RI News Portal. Jakarta, 16 Oktober 2025 – Dalam era globalisasi yang semakin terhubung, Direktur Jaminan Produk Halal (JPH) Kementerian Agama, Fuad Nasar, menegaskan bahwa sistem jaminan produk halal bukan sekadar kewajiban ritual keagamaan, melainkan fondasi strategis untuk membangun ekosistem konsumsi yang inklusif, berkelanjutan, dan kompetitif di pasar dunia. Pernyataan ini disampaikan Fuad saat berbicara di Forum Inovasi Halal Nasional di Jakarta, Kamis (16/10), di mana ia menggarisbawahi bagaimana pendekatan halal mampu menyatukan fitrah manusia dengan dinamika ekonomi modern.
“Bayangkan halal sebagai jembatan universal: sesuai dengan naluri bawaan manusia yang secara alami condong pada yang baik, bersih, dan suci. Tak peduli latar belakang keyakinan apa pun, memilih produk halal adalah keputusan win-win – pasti bergizi, higienis, dan ramah lingkungan,” ungkap Fuad dengan penuh keyakinan. Ia menjelaskan bahwa esensi kehalalan diverifikasi melalui proses ketat: fatwa halal dari Majelis Ulama Indonesia (MUI) atau Komite Fatwa, diikuti sertifikasi resmi oleh Badan Penyelenggara Jaminan Produk Halal (BPJPH). Sistem ini menyeluruh, mencakup setiap tahap rantai pasok – dari pemilihan bahan baku hingga penyajian akhir – memastikan nol kontaminasi unsur haram.
Lebih dari sekadar label, jaminan halal hadir sebagai katalisator transformasi bisnis. Fuad menyoroti bagaimana sistem ini tak hanya menenangkan hati konsumen, tapi juga menciptakan diferensiasi pasar yang nyata. “Produk halal bukan lagi niche; ia adalah premium asset. Kepercayaan konsumen melonjak, dan secara ekonomi, ini membuka pintu ekspor ke 1,8 miliar populasi muslim global yang mensyaratkan assurance halal,” tambahnya.

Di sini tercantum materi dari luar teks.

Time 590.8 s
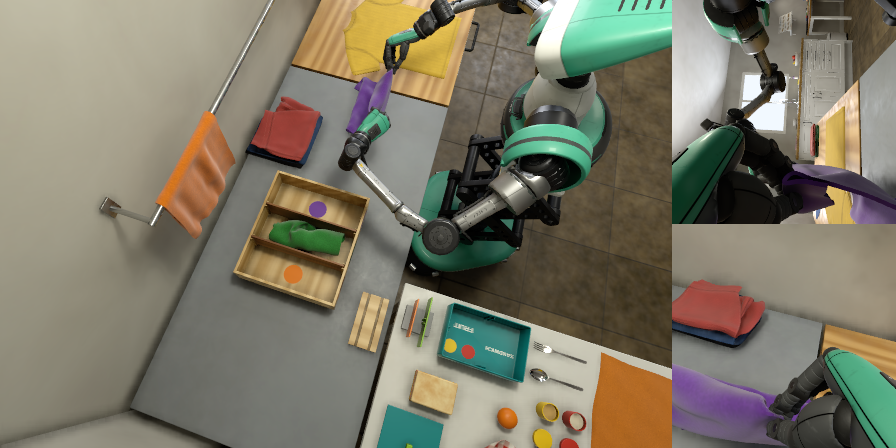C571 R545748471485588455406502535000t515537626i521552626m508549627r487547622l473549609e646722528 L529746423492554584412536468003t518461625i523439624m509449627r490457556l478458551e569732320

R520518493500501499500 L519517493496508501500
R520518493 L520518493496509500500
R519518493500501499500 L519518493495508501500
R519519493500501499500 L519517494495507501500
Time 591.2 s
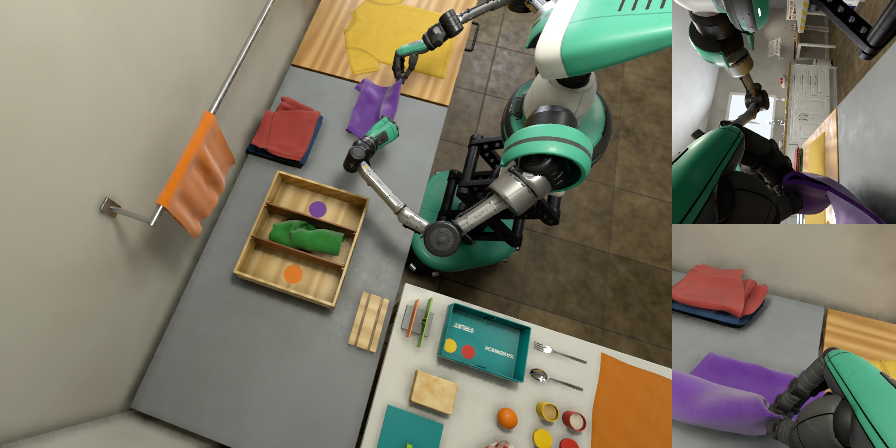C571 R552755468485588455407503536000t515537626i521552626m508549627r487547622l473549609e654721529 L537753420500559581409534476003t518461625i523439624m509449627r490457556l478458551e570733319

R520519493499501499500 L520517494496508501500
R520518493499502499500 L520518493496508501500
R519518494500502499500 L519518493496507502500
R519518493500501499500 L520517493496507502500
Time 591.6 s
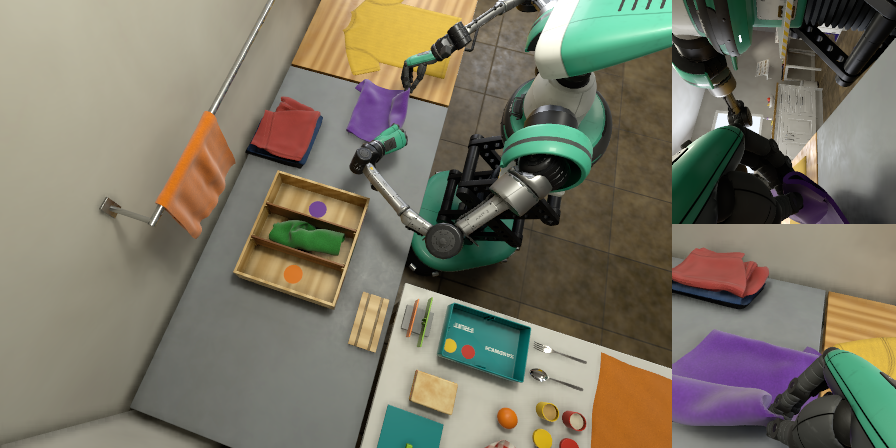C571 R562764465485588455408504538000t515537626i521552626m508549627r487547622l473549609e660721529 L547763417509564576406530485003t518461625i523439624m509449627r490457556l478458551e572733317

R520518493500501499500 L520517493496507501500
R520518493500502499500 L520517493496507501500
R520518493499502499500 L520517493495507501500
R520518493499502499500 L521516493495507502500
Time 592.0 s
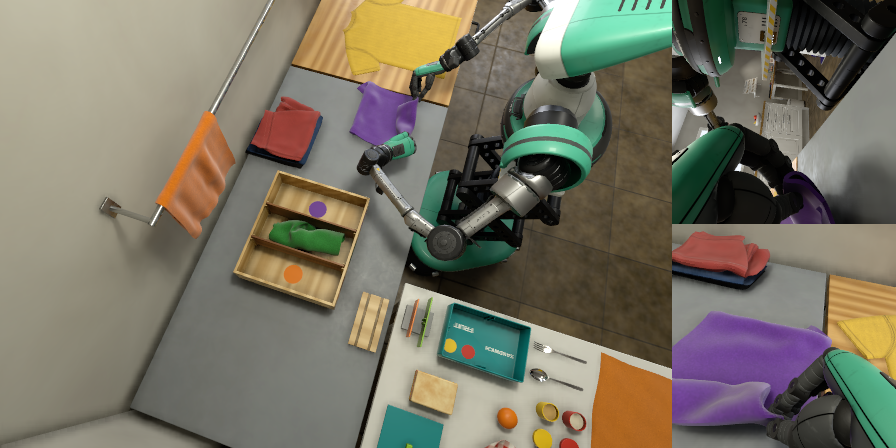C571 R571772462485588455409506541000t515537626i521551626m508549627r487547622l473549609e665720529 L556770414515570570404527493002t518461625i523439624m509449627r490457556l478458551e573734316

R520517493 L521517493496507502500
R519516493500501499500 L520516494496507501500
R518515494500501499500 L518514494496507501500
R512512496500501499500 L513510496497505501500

Contohnya, pelaku usaha kecil-menengah di Indonesia kini bisa bersaing dengan raksasa multinasional, berkat nilai tambah ini yang diakui oleh standar internasional seperti ISO dan regulasi Uni Eropa.

Namun, Fuad tak berhenti di ranah regulasi. Ia menekankan urgensi literasi halal holistik sebagai senjata utama. “Jangan hanya bicara hukum fiqih; kita perlu dakwah halal dalam bahasa budaya pop dan sains modern. Misalnya, jelaskan bagaimana proses halal mengurangi risiko alergen melalui data laboratorium, atau bagaimana ia selaras dengan tren sustainability seperti zero-waste production,” katanya. Pendekatan ini, lanjut Fuad, akan membuat konsep halal lebih relatable bagi generasi Z dan milenial, yang 70% di antaranya memprioritaskan etika konsumsi berdasarkan survei internal Kemenag terbaru.
Jejak panjang Indonesia dalam halal assurance menjadi bukti komitmen berkelanjutan. Sejak 1976, Kementerian Kesehatan telah mewajibkan penandaan produk berbahan babi – langkah pionir yang berevolusi menjadi Undang-Undang Nomor 33 Tahun 2014, menjadikan Indonesia negara pertama di dunia dengan kewajiban sertifikasi halal universal. Puncaknya, Peraturan Pemerintah Nomor 42 Tahun 2024, yang memaksa label “tidak halal” pada produk haram, menciptakan transparansi penuh dan melindungi konsumen dari jebakan pasar gelap.
“Halal adalah DNA mutu global, bukan sekadar identitas agama. Ini momen emas bagi UMKM lokal: tingkatkan daya saing, taklukkan pasar ASEAN hingga Timur Tengah,” tutup Fuad, sambil mengajak pelaku usaha segera daftar sertifikasi via portal BPJPH. Dengan proyeksi pasar halal dunia capai US$3 triliun pada 2030, Indonesia – sebagai produsen terbesar – siap memimpin revolusi ini.